Después de la introducción del PPT se produjo un descenso muy importante en el uso de benzodiazepinas en todos los grupos raciales. El índice de interrupción de asoció con la composición étnica del vecindario. Los pacientes de raza negra interrumpieron con más frecuencia el tratamiento con benzodiazepinas (73.9%), a pesar de que eran los que tenían el índice basal de uso más bajo. Entre los hispánicos, el índice de interrupción fue semejante (73.8%), mientras que entre los blancos fue mucho más bajo (44.9%). Este patrón de cese de la terapia se mantuvo al considerar el sexo, la edad y el nivel de pobreza, entre otras variables. No obstante, en los pacientes de alto riesgo, las diferencias raciales sólo se observaron en el grupo con esquizofrenia. Por último, las discrepancias étnicas en el uso de benzodiazepinas después de la introducción del PPT se mantuvieron sin cambios en la evaluación efectuada 7 años más tarde.

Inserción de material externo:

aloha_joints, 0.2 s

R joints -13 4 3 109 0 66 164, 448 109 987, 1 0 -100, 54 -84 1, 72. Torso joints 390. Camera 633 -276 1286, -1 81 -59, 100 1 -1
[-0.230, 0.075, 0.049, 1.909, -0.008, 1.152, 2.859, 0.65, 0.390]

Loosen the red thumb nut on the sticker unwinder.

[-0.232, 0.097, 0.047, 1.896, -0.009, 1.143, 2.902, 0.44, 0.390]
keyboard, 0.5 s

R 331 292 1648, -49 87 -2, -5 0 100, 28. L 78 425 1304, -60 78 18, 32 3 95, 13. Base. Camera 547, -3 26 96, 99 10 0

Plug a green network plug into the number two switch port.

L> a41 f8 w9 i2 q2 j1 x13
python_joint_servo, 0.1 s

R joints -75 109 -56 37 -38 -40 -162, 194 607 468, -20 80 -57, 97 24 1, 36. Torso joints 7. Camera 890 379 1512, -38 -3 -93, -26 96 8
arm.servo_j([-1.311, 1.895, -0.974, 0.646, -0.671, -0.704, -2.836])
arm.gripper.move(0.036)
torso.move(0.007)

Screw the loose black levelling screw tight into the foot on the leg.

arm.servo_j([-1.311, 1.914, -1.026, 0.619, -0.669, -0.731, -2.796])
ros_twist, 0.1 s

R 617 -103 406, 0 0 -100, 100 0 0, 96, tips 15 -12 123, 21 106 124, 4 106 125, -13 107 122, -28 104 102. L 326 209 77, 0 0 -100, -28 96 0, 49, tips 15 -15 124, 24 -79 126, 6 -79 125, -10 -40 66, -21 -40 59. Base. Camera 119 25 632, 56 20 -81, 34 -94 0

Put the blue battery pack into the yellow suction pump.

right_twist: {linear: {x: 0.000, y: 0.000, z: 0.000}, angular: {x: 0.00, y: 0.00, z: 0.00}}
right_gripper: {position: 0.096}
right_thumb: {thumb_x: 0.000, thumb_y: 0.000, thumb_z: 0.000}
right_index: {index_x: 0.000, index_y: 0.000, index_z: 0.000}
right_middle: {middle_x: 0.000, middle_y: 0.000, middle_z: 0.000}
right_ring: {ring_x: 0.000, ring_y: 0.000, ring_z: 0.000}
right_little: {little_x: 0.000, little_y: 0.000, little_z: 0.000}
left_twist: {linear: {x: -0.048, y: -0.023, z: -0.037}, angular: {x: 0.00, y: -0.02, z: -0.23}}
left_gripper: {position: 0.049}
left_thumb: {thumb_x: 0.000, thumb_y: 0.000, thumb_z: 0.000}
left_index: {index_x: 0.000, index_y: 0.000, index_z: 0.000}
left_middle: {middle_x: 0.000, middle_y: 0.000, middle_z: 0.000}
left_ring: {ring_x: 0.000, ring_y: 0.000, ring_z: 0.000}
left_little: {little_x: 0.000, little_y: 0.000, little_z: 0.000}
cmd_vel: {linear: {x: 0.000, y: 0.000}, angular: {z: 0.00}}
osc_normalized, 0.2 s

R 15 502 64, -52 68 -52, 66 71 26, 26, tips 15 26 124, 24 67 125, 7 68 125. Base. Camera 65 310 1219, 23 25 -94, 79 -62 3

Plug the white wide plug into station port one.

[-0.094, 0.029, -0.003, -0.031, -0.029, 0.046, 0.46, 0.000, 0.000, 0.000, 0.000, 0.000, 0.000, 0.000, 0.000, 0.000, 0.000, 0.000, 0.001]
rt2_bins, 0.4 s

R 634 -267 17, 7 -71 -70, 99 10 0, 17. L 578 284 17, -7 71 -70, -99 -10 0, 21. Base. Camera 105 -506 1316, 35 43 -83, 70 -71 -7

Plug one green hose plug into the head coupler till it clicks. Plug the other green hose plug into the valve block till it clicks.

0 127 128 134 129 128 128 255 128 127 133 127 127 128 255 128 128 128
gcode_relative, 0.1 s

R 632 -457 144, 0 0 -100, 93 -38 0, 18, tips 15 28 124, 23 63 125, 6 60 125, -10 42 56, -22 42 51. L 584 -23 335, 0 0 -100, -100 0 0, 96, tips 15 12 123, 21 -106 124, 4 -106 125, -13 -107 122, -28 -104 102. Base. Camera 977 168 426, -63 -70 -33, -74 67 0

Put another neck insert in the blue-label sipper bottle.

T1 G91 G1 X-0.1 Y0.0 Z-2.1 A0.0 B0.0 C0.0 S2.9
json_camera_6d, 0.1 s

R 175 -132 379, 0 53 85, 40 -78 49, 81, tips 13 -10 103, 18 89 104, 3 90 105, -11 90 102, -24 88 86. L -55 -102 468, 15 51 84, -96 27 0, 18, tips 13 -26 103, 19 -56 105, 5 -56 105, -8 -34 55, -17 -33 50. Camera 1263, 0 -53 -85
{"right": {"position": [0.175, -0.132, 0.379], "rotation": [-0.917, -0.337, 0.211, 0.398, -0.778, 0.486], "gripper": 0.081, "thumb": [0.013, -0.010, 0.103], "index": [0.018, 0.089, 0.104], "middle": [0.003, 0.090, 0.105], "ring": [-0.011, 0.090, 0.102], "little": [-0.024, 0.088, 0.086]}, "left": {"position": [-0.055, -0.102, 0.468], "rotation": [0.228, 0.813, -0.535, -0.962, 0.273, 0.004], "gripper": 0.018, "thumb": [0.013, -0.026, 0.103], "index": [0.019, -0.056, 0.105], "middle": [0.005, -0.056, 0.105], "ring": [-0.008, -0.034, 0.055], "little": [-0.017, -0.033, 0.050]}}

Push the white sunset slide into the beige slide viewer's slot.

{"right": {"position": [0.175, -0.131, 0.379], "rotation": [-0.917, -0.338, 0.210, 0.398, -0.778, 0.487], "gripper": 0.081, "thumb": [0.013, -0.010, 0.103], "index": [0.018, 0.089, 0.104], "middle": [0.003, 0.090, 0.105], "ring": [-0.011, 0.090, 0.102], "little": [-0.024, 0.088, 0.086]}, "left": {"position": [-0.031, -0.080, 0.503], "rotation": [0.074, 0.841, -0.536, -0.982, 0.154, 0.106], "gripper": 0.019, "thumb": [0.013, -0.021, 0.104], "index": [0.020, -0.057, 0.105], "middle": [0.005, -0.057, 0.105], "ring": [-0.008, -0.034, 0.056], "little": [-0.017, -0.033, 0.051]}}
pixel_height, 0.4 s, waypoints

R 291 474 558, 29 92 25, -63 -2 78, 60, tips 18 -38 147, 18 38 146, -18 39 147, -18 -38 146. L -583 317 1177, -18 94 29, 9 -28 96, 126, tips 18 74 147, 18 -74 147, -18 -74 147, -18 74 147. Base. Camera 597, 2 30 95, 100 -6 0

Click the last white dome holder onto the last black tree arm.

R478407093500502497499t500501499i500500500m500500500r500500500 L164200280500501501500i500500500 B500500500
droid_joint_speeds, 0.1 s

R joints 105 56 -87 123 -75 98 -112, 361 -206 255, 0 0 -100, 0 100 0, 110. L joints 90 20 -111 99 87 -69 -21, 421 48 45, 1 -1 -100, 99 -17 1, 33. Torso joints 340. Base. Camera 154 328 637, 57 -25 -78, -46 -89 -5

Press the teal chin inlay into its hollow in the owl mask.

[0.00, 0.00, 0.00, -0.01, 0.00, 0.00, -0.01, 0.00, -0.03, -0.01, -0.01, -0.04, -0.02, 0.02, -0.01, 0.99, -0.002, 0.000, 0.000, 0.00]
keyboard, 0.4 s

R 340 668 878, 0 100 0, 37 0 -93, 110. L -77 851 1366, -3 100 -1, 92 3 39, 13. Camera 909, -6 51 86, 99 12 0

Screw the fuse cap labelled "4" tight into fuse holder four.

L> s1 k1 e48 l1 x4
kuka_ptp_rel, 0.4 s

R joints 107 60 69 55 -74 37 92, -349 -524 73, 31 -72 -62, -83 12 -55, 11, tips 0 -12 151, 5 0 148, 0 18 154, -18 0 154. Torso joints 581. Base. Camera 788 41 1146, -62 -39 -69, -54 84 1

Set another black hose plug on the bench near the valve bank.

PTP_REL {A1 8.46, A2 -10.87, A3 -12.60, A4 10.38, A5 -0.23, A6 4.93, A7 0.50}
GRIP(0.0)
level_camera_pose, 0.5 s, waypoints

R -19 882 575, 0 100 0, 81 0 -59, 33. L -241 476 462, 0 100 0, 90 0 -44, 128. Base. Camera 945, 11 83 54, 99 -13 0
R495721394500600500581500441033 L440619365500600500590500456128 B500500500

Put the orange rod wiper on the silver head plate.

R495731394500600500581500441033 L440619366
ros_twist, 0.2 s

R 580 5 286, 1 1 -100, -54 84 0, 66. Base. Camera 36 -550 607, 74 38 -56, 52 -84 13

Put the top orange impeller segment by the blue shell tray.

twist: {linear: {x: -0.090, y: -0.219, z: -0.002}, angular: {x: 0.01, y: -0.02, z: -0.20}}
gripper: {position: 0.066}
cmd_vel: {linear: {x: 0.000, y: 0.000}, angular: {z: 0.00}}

Después de controlar según el sexo, la categoría de afiliación y la densidad socioeconómica, la composición racial del vecindario persistió como un parámetro significativo predictivo del uso basal problemático y no problemático de benzodiazepinas y del índice de interrupción de la terapia luego de la introducción del PPT. Al inicio, los residentes de barrios negros tuvieron una probabilidad ajustada (odds ratio [OR]) significativamente más baja de uso no problemático en comparación con los residentes de barrios blancos (OR: 0.81) y un riesgo aún más bajo de uso problemático (OR de 0.43). Sin embargo, después de la introducción del programa, los residentes de barrios negros presentaron OR ajustados mucho más altos de cese del tratamiento en la categoría de uso problemático (OR de 1.77) y no problemático (OR de 1.78). Los residentes de barrios hispánicos y mixtos también tuvieron índices iniciales más bajos de uso basal potencialmente problemático en comparación con los sujetos de barrios esencialmente blancos, pero mayor riesgo de interrupción de uso problemático y no problemático.

Al principio se registraron índices ajustados inferiores de cambios de farmacias entre los residentes de barrios negros (OR de 0.67), hispánicos (OR de 0.92) y racialmente mixtos (OR de 0.85) en comparación con los habitantes de vecindarios con predominio de blancos. A pesar de este patrón basal de consumo, los residentes de barrios negros (OR 3.16), hispánicos (OR de 1.61) y racialmente mixtos (OR de 1.48) presentaron probabilidades más altas de interrumpir esta situación que los habitantes de barrios blancos.
Finalmente, los pacientes esquizofrénicos de barrios negros y racialmente mixtos (OR de 0.43 y 0.78) tuvieron menor riesgo ajustado de utilización basal de benzodiazepinas en comparación con los habitantes de vecindarios blancos. Un hecho importante fue que a pesar del patrón inicial de utilización, los pacientes esquizofrénicos de raza negra presentaron el índice más alto de interrupción de la terapia (OR ajustado de 2.26) después de la introducción del programa en comparación con los pacientes de raza blanca. Este fenómeno también se registró entre los hispánicos (OR ajustado de 2.0) respecto de los habitantes de otros barrios.

Luego de la introducción del PPT se registró una reducción del 50% en el número de fármacos vendidos entre residentes de vecindarios blancos, prescriptos por profesionales y comprados en farmacias de los mismos barrios. Después del control según el vecindario, del profesional y del lugar donde se ubicaba la farmacia se registró un descenso adicional en el uso de benzodiazepinas entre los sujetos de barrios negros o racialmente mixtos.